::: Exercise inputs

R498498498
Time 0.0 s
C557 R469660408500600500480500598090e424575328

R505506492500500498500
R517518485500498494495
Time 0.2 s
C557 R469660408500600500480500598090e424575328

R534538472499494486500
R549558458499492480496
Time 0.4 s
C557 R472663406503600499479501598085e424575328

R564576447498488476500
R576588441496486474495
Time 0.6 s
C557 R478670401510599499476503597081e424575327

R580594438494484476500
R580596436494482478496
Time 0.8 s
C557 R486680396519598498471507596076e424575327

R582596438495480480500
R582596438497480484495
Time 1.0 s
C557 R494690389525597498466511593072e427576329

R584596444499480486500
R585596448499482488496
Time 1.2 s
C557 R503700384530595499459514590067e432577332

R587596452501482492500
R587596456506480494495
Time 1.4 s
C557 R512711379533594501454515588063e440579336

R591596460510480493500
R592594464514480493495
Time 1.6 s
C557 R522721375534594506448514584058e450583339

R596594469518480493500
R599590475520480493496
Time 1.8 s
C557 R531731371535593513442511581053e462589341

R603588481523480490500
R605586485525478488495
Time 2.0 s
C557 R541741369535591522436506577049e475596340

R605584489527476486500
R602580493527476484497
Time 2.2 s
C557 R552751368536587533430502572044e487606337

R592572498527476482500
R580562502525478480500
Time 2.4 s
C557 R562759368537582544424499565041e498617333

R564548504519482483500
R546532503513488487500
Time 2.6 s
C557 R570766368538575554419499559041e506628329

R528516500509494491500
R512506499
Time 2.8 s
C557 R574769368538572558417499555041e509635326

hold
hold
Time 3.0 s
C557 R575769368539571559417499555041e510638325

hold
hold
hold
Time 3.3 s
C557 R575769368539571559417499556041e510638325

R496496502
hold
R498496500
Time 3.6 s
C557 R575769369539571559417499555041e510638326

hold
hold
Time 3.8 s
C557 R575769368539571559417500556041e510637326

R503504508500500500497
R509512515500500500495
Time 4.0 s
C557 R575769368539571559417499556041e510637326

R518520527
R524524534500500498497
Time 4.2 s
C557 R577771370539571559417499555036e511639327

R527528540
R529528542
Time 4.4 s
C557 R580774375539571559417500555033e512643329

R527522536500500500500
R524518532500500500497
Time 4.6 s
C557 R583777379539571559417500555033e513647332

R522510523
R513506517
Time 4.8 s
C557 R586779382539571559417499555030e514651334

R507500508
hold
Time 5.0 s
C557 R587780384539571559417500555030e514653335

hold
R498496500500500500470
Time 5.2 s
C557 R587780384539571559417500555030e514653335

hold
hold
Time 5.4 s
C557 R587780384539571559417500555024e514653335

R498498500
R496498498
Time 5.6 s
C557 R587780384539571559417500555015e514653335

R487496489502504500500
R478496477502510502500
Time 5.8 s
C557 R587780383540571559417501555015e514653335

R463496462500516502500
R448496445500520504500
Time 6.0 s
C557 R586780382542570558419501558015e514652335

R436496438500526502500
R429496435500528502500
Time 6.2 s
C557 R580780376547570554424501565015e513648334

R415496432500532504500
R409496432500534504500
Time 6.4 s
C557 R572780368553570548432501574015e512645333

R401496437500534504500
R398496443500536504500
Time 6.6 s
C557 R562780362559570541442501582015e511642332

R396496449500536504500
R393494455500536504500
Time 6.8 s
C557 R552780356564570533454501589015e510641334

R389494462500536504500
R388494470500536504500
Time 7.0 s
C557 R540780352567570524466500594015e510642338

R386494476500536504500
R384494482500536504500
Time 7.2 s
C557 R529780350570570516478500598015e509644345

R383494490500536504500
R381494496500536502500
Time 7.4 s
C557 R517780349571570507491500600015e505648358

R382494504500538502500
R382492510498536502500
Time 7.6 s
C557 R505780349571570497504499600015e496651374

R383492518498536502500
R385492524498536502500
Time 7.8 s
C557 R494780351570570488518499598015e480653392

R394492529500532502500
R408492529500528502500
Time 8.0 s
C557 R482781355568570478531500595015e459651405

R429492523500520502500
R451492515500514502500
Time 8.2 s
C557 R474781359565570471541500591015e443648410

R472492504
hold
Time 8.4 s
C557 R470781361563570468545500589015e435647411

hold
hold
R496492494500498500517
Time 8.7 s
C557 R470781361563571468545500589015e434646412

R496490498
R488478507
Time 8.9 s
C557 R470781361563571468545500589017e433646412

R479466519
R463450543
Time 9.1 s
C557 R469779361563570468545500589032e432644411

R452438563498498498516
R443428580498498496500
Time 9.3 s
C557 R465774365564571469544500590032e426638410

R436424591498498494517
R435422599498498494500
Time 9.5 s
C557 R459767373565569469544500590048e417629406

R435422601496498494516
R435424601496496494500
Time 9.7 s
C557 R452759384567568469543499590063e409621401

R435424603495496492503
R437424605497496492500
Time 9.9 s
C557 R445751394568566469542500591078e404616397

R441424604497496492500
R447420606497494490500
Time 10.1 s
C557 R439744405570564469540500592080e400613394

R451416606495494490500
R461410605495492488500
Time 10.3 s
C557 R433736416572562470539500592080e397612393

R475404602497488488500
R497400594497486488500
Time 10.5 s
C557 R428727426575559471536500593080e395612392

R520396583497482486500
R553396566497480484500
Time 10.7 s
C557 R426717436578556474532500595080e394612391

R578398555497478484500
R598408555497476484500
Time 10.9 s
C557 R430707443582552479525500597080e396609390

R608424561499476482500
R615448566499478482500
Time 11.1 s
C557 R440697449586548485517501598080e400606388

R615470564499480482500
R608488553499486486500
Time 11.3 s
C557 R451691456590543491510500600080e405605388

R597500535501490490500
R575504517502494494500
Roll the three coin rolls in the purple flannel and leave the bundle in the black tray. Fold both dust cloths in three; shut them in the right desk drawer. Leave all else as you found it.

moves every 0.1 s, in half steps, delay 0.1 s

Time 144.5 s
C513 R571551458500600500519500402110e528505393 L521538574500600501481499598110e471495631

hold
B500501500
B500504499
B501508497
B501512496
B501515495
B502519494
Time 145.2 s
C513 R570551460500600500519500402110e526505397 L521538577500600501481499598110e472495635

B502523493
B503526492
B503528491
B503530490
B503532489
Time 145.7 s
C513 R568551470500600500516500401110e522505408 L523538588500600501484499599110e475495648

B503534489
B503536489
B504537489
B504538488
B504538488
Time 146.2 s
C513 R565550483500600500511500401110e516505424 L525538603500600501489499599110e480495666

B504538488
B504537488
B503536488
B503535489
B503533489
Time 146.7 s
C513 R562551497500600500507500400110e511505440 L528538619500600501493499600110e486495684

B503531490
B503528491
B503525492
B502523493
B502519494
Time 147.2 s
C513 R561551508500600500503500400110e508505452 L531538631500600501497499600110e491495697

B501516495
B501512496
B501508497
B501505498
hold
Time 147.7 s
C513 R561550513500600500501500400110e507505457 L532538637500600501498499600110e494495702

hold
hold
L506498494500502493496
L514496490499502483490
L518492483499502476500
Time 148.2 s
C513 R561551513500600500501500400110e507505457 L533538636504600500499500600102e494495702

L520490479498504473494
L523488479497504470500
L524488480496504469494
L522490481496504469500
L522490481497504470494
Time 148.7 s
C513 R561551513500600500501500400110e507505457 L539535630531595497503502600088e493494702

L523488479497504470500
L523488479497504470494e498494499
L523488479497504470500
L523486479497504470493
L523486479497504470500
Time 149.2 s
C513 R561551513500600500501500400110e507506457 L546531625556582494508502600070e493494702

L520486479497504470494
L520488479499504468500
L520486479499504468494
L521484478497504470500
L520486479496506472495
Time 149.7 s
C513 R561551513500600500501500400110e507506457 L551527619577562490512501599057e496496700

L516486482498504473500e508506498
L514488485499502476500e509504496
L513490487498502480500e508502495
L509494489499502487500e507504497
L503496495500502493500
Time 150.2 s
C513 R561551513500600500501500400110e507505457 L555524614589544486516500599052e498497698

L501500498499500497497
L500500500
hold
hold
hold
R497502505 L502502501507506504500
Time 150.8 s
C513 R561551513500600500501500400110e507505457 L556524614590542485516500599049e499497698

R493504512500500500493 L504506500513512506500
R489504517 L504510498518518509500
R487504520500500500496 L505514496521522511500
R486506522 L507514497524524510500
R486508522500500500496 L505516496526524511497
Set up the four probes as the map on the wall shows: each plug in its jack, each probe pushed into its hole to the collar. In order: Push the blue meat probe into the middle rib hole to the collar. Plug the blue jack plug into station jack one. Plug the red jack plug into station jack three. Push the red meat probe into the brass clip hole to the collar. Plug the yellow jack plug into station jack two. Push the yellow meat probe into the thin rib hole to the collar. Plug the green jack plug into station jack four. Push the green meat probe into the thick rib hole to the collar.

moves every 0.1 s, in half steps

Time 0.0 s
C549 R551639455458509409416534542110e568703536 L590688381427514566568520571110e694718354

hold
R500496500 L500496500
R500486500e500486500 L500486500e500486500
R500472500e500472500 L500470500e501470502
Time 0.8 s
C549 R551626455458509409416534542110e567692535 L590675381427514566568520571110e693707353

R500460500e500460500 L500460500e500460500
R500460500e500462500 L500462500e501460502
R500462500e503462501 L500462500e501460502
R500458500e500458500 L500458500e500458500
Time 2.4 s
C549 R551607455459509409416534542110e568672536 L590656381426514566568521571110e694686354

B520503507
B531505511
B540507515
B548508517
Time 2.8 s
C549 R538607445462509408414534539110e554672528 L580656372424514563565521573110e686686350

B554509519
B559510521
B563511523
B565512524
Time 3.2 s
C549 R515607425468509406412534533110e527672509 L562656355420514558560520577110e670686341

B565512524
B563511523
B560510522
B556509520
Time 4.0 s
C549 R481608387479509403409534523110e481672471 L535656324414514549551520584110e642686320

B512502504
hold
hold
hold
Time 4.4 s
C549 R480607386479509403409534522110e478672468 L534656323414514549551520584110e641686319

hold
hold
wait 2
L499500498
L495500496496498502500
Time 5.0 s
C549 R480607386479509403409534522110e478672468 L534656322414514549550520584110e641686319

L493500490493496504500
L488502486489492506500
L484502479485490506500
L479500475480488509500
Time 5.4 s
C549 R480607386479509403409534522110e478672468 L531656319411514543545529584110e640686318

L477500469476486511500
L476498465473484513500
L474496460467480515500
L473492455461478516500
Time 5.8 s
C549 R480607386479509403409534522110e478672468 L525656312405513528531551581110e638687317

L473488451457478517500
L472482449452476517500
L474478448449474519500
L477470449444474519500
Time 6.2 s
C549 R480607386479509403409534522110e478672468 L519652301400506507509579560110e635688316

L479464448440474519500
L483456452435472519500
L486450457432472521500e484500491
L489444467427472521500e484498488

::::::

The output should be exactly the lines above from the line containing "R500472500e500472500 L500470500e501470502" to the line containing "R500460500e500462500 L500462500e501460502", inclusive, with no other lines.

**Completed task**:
R500472500e500472500 L500470500e501470502
Time 0.8 s
C549 R551626455458509409416534542110e567692535 L590675381427514566568520571110e693707353

R500460500e500460500 L500460500e500460500
R500460500e500462500 L500462500e501460502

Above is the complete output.